Of course, she faces obstacles everywhere she turns. Her father Steve (Scott Glenn), despite his former faith in the Black Panthers’ education and economic programs, now worries that his daughter is teaching students who “don’t want to learn,” a concern shared by her husband Scott (Patrick Dempsey). Erin is also regularly discouraged by her cynical colleagues, especially Miss Campbell, who goes so far as to suggest she shouldn’t provide the students with books because they will only lose or damage them. So, Erin asks, gazing on shelves full of unused volumes, “The books should just sit there and not be used at all?” Indeed, says Campbell, this is the wisdom of “site-based instruction.”
Erin’s frustration is thus made yours. Bolstered rather than put off by such difficulties, she persists, pressing her students to explain their self-segregation into race-identified crews. Distrustful from day one, at last Eva articulates her own frustration: “White people running this world,” she says. “I saw white cops shoot my friend in the back for reaching into his pocket. They can because they’re white. I hate white people on sight.” It dawns on Erin that she provides the students’ most obvious point of unity, as the enemy in the classroom. And so she looks for other connections. In a hopelessly corny but remarkably moving scene, she has them stand together in the middle of the classroom when they’ve shared an experience, like losing a friend to violence.
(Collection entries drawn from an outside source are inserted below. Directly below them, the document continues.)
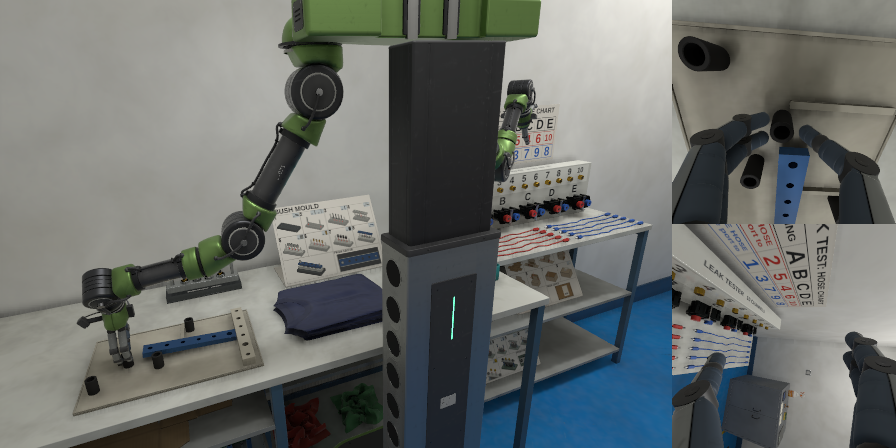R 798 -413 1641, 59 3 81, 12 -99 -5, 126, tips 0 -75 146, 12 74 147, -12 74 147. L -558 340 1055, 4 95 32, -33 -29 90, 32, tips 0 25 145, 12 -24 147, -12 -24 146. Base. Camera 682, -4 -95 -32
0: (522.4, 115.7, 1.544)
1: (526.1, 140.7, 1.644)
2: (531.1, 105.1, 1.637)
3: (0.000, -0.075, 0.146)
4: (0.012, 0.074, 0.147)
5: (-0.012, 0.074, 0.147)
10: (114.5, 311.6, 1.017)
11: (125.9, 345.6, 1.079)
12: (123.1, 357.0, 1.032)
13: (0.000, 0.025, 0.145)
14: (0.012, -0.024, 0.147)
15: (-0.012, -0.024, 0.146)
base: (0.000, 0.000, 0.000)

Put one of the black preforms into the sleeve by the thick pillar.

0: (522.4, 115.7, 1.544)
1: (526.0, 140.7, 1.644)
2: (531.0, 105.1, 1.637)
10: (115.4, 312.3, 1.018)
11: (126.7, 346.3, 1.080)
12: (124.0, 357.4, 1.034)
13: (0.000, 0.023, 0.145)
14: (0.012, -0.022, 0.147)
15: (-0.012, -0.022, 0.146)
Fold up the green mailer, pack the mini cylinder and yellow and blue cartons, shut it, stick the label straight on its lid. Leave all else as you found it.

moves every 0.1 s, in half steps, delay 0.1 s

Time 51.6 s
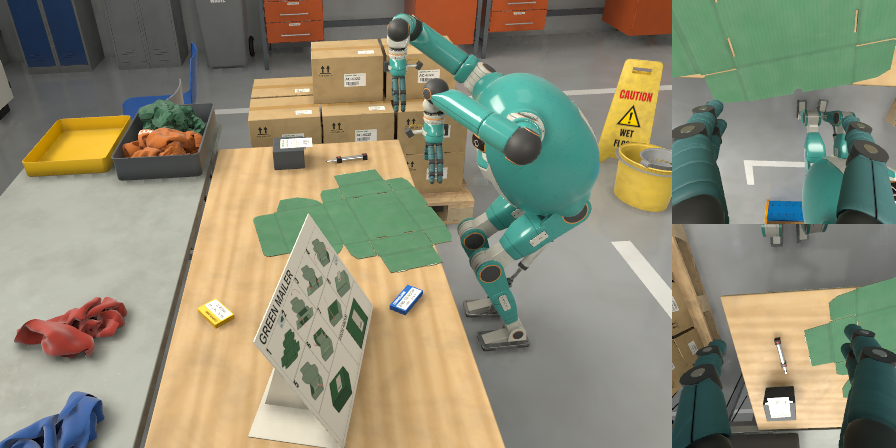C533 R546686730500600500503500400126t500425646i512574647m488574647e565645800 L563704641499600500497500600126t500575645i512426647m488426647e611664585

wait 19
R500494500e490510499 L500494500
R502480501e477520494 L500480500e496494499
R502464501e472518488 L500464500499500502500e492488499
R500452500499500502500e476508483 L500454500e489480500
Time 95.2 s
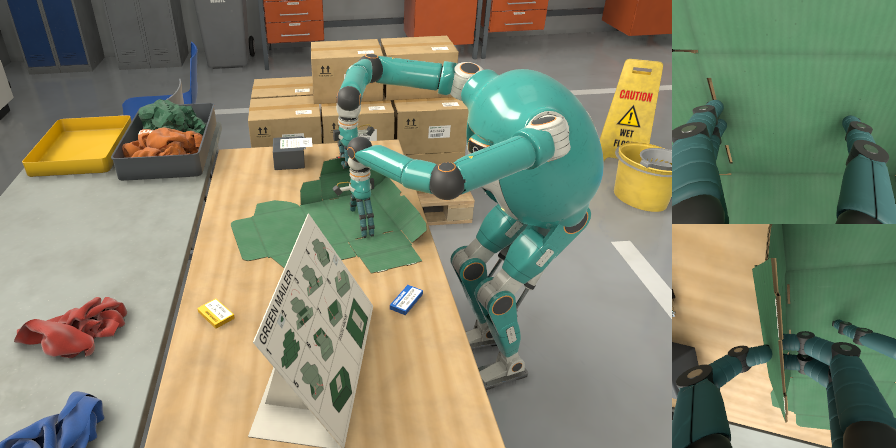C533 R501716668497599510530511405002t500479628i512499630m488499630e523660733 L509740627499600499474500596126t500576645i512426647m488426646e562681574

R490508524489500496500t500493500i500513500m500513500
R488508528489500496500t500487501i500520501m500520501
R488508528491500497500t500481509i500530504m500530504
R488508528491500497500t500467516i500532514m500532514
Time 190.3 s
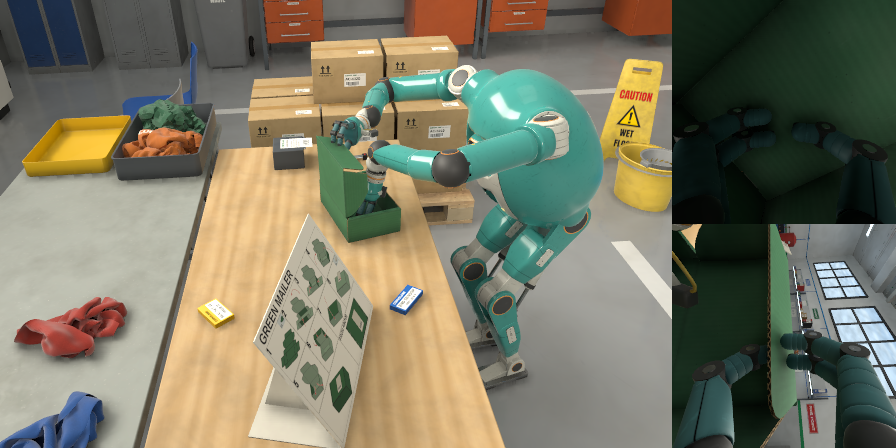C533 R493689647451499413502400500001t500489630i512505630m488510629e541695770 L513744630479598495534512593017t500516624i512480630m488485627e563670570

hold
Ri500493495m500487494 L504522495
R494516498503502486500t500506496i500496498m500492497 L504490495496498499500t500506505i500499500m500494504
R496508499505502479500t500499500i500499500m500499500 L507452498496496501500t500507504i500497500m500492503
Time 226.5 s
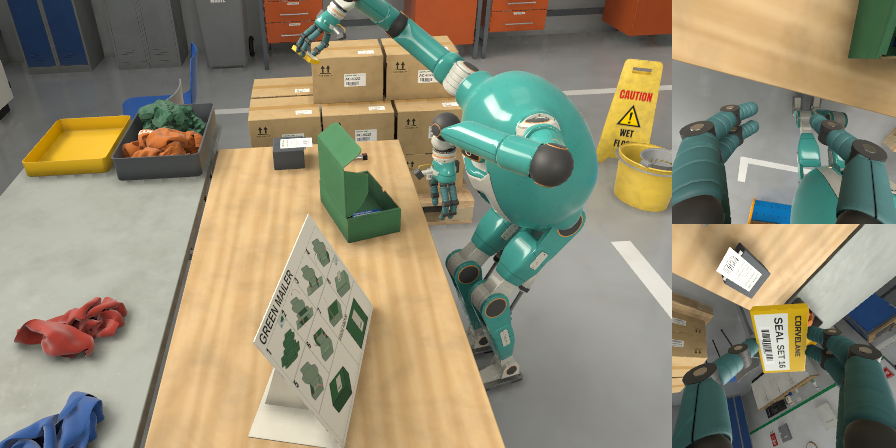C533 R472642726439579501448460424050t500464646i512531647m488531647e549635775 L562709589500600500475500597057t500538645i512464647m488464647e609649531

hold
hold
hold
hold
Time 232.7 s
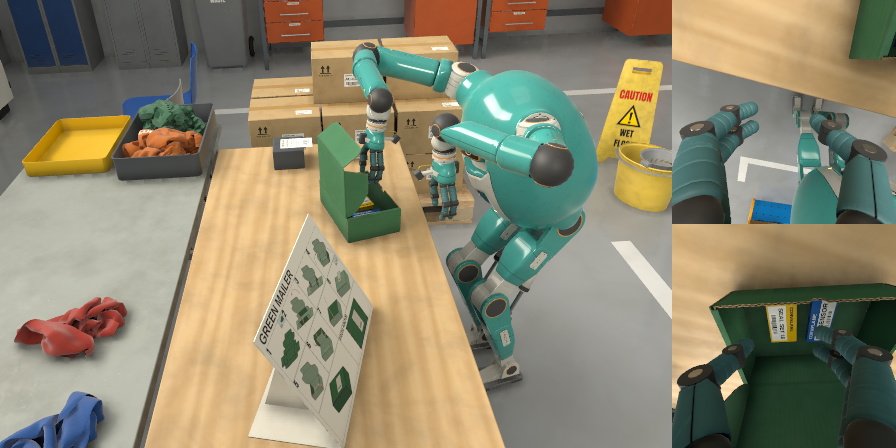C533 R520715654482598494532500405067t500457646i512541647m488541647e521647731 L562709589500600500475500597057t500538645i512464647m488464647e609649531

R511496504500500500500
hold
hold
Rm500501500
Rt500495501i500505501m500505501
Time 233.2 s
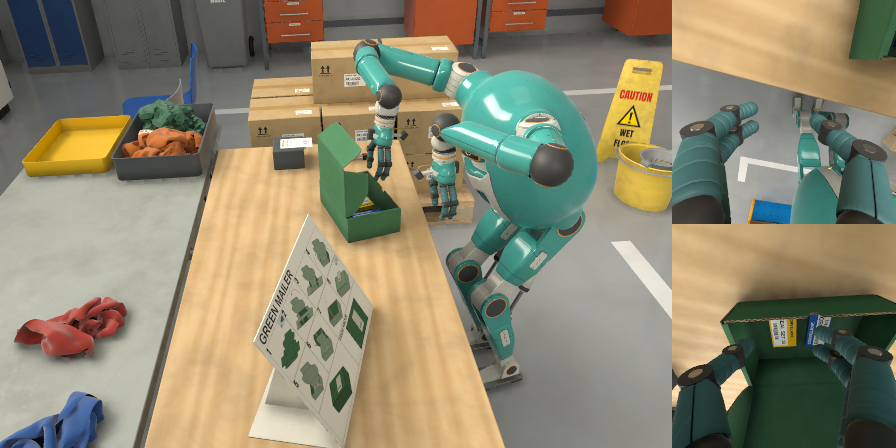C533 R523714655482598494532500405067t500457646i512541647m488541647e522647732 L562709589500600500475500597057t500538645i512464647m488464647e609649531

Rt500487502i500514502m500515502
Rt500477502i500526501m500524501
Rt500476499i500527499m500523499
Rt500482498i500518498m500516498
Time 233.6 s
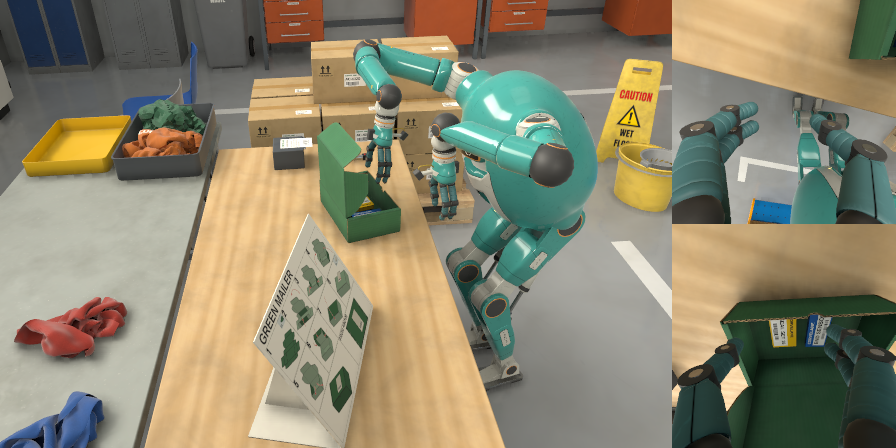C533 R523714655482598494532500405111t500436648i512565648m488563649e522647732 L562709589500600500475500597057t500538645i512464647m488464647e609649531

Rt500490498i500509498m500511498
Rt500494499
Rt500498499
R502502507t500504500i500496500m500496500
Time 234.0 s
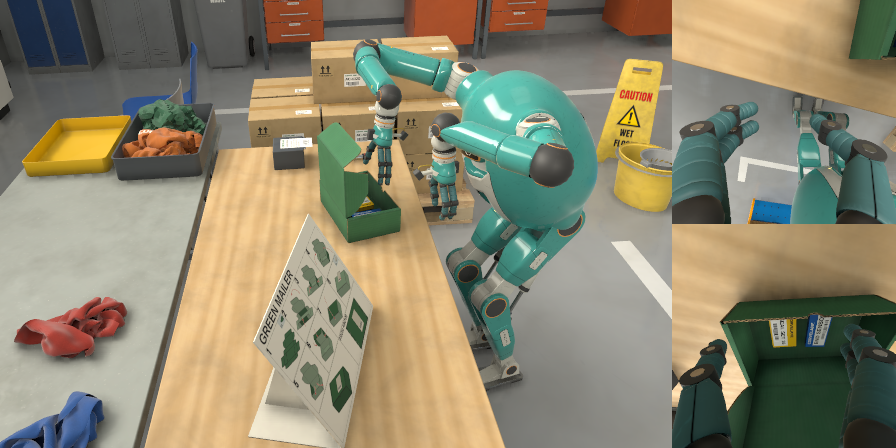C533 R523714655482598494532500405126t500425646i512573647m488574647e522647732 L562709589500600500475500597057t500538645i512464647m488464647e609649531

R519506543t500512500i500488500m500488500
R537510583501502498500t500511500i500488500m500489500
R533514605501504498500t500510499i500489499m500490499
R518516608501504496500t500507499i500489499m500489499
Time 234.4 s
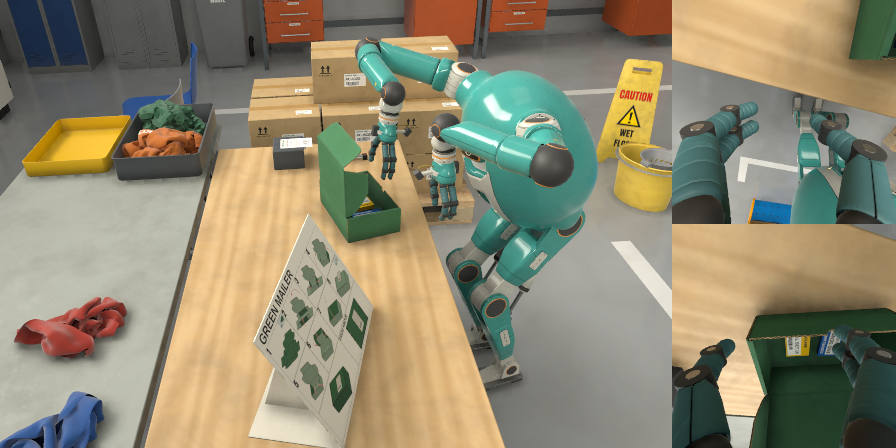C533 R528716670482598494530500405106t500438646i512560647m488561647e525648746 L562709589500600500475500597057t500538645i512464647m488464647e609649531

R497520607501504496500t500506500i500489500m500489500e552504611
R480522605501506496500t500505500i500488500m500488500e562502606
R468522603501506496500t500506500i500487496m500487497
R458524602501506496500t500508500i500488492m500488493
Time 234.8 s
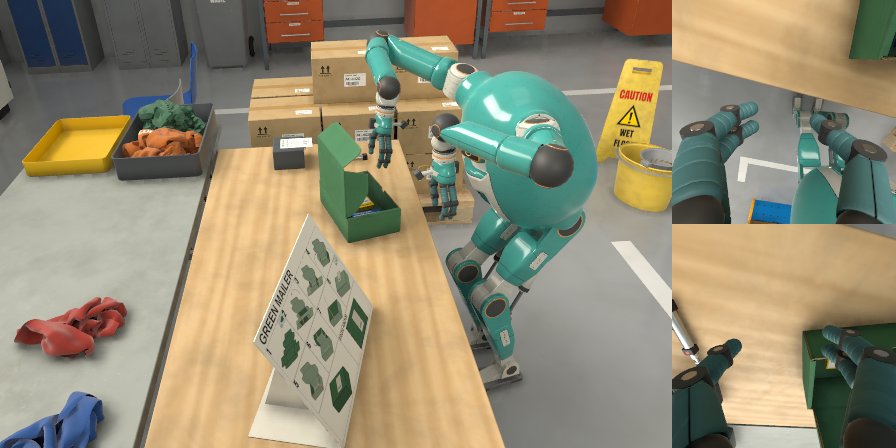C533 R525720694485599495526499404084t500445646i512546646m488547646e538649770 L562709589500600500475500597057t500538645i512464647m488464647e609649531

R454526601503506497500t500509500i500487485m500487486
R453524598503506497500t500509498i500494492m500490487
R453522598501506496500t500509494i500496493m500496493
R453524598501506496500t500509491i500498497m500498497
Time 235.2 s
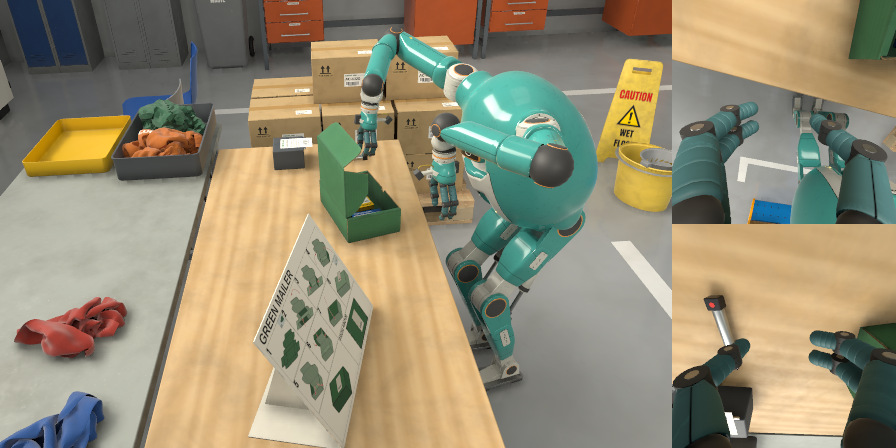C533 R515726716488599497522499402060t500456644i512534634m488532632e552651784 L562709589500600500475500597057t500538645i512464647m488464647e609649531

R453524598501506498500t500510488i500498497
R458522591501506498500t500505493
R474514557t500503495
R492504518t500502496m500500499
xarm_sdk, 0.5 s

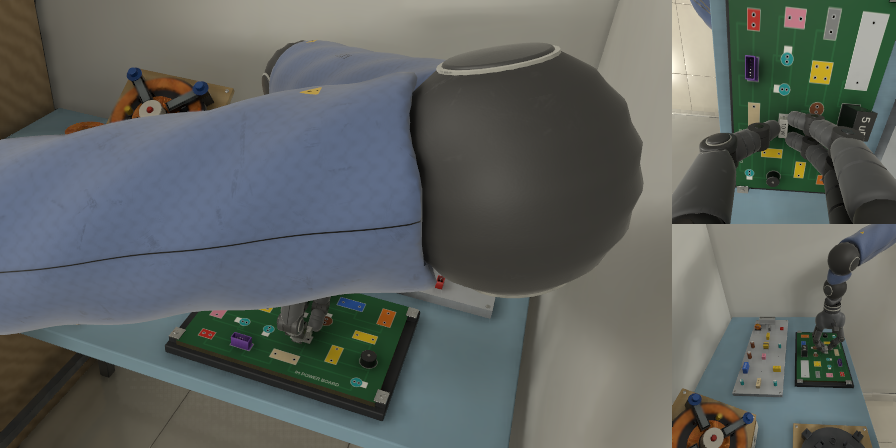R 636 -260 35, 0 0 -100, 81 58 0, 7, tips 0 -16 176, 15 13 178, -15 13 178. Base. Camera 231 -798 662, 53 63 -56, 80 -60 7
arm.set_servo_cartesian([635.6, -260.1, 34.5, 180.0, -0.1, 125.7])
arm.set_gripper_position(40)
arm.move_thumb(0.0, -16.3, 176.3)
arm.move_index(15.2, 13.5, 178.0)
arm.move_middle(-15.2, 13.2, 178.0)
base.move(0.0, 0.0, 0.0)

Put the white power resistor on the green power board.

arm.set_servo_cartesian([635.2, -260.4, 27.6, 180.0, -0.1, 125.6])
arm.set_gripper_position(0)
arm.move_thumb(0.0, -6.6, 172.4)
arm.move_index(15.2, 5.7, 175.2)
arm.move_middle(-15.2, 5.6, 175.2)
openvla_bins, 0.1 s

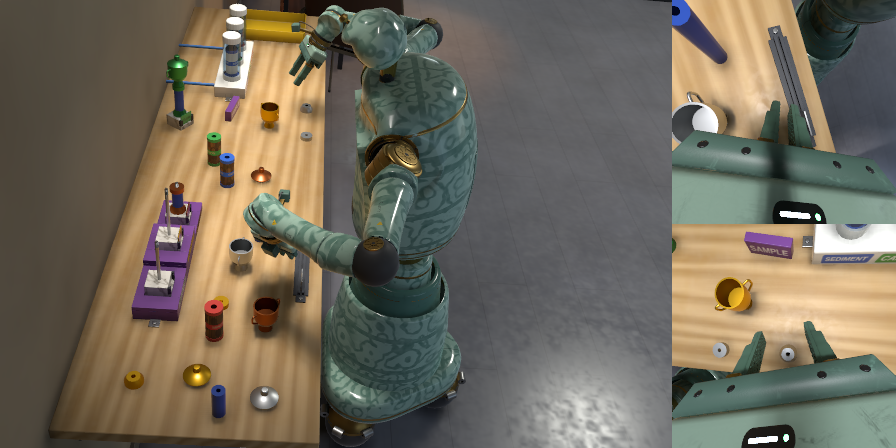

And as they stand together because of such trauma, they begin to recognize their similarities.
Erin has another brainstorm: she has her students write about their lives in a “war zone” in journals. Again, the revelation is rendered in a sequence at once hackneyed and affecting: the camera circles Erin as she reads their stories, the students’ voices overlapping and overtaking hers. Describing his experience with the authorities when a friend was killed, on student laments, “All they see is a dead body, a gun, and a nigger.” Another entry expresses discontent with expectations: “I hate the cold feeling of a gun against my skin.” And yet another has “seen more dead bodies than a mortician.”
Stunned by what she reads, Erin is equally determined to help her students see each other more clearly. To pay for their horizon-expanding books, Erin starts working as a hotel concierge (Scott is flabbergasted: “You’re gonna get an extra job to pay for your job?”). She has them read Anne Frank: The Diary of A Young Girl and visit L.A.’s Holocaust museum (she tells them the Nazis are “the most famous gang in history”). Moved by Frank’s story, the kids raise money to bring Miep Gies (Pat Carroll), the woman who hid her from the Nazis, to campus. Eyes tear up, music swells.
Yes, the plot is predictable, the actors too old to play high school students, and the pacing too slow. But Freedom Writers also argues for listening to teenagers. That alone makes it strange and even a little wonderful.